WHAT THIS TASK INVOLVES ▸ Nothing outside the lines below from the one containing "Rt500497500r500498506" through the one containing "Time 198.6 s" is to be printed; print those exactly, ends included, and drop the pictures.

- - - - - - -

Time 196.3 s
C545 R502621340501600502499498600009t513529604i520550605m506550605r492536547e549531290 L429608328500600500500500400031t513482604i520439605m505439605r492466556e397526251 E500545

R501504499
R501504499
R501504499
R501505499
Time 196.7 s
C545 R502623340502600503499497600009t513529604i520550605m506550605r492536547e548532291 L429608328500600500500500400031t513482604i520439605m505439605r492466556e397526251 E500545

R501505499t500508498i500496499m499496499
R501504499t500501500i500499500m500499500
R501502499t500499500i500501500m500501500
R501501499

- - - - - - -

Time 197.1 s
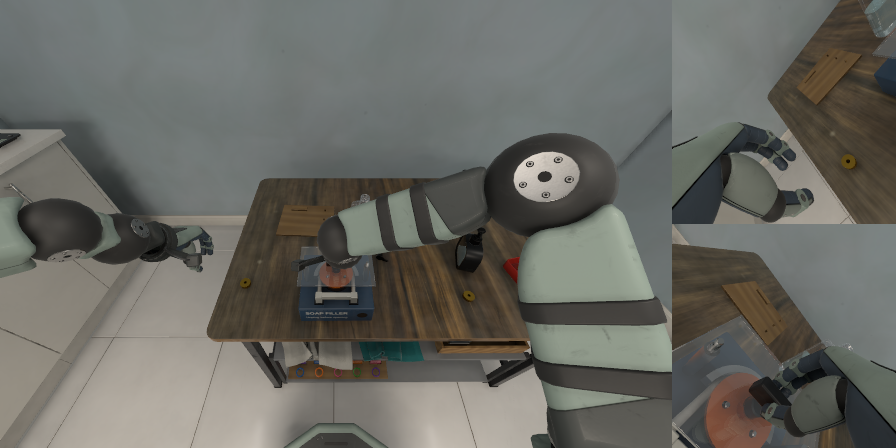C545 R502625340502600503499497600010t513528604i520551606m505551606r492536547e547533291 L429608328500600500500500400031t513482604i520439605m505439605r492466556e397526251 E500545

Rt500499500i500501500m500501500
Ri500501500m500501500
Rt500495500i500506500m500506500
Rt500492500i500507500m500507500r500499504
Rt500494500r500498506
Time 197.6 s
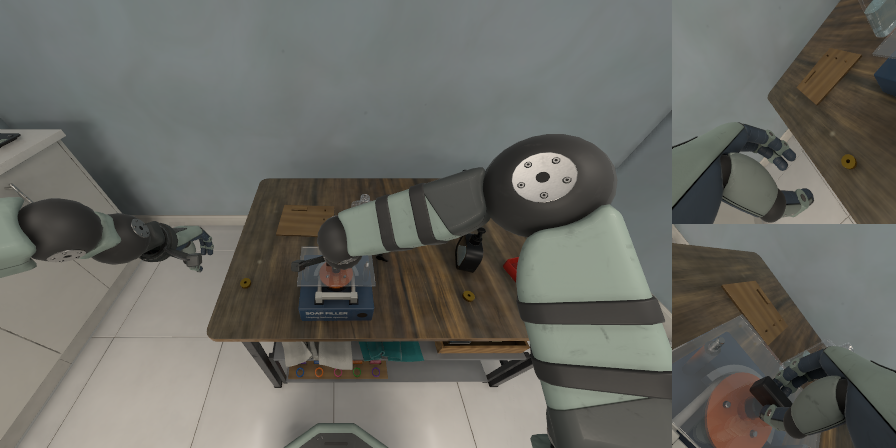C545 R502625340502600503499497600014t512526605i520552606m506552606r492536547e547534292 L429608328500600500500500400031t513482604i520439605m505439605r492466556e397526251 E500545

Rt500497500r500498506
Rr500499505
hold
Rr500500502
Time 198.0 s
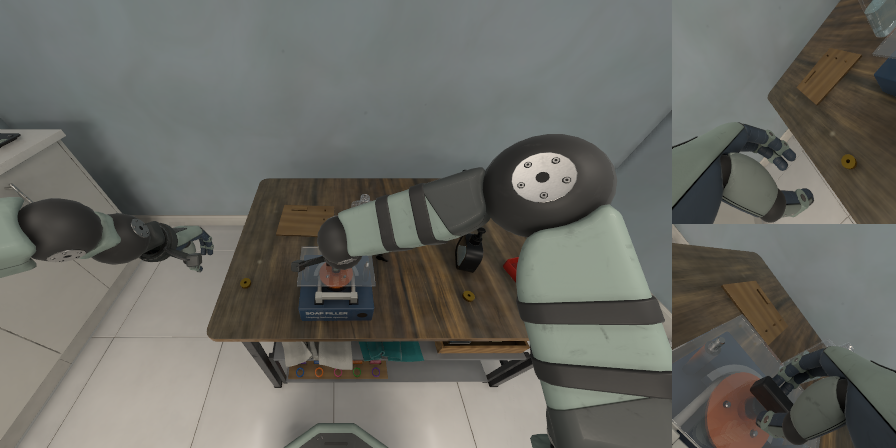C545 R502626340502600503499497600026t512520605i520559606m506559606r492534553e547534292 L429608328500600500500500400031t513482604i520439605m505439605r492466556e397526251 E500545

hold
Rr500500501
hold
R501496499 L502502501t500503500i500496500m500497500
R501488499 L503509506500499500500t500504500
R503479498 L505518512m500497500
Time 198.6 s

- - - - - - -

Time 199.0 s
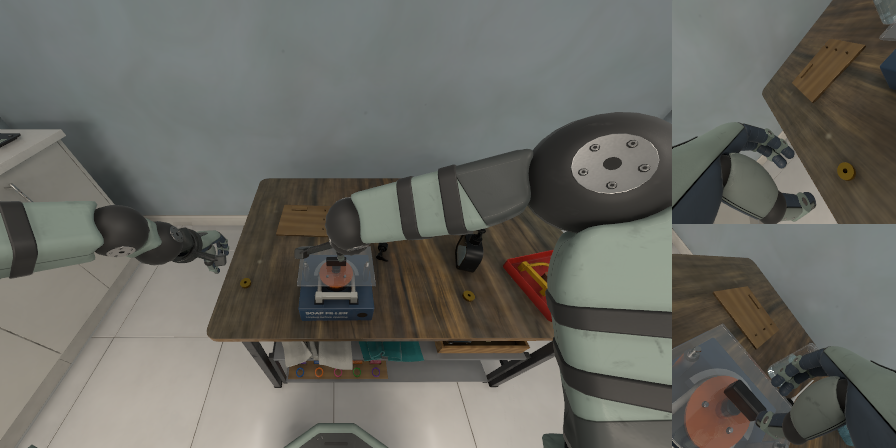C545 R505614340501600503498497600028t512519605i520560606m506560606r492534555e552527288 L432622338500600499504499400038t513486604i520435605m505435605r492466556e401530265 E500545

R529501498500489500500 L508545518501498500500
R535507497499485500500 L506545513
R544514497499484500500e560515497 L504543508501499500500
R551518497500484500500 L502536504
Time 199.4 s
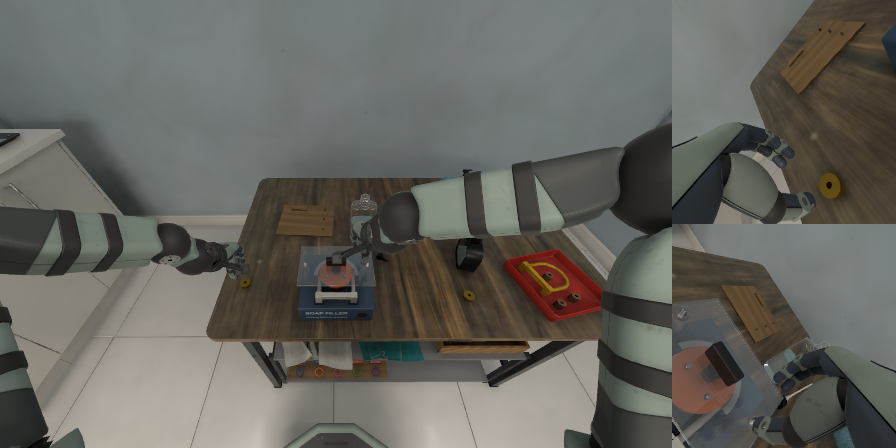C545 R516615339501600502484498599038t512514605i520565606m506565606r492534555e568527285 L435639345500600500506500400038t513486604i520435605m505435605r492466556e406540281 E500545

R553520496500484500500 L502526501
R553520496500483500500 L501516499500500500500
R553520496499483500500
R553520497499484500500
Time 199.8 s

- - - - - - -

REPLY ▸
Rt500497500r500498506
Rr500499505
hold
Rr500500502
Time 198.0 s
C545 R502626340502600503499497600026t512520605i520559606m506559606r492534553e547534292 L429608328500600500500500400031t513482604i520439605m505439605r492466556e397526251 E500545

hold
Rr500500501
hold
R501496499 L502502501t500503500i500496500m500497500
R501488499 L503509506500499500500t500504500
R503479498 L505518512m500497500
Time 198.6 s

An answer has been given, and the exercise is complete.